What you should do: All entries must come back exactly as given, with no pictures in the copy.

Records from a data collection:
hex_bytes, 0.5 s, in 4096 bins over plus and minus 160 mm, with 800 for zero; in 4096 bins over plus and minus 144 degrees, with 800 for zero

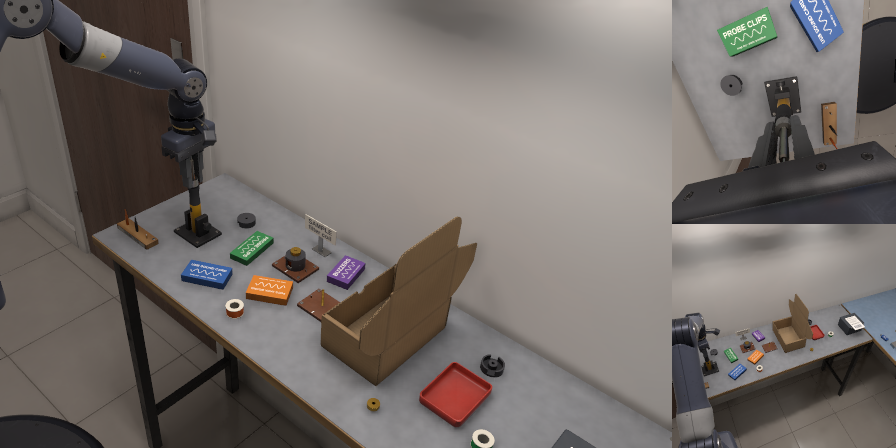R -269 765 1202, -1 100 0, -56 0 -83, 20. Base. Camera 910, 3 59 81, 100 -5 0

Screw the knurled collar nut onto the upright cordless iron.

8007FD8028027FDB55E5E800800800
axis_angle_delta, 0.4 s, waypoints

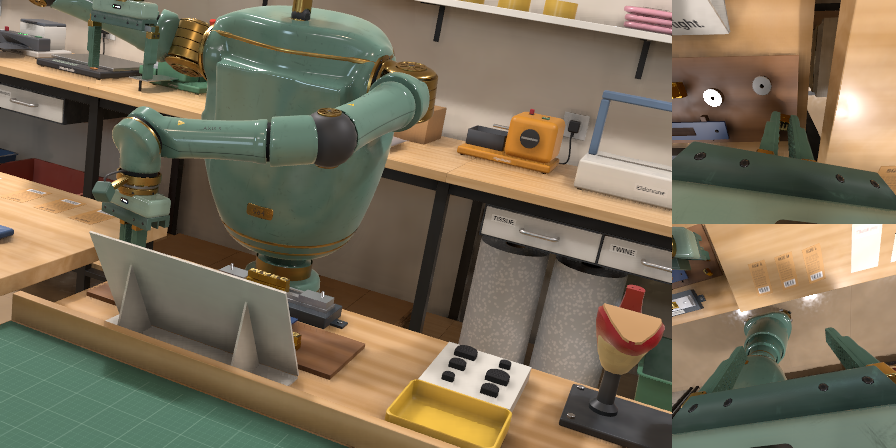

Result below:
hex_bytes, 0.5 s, in 4096 bins over plus and minus 160 mm, with 800 for zero; in 4096 bins over plus and minus 144 degrees, with 800 for zero

R -269 765 1202, -1 100 0, -56 0 -83, 20. Base. Camera 910, 3 59 81, 100 -5 0

Screw the knurled collar nut onto the upright cordless iron.

8007FD8028027FDB55E5E800800800
axis_angle_delta, 0.4 s, waypoints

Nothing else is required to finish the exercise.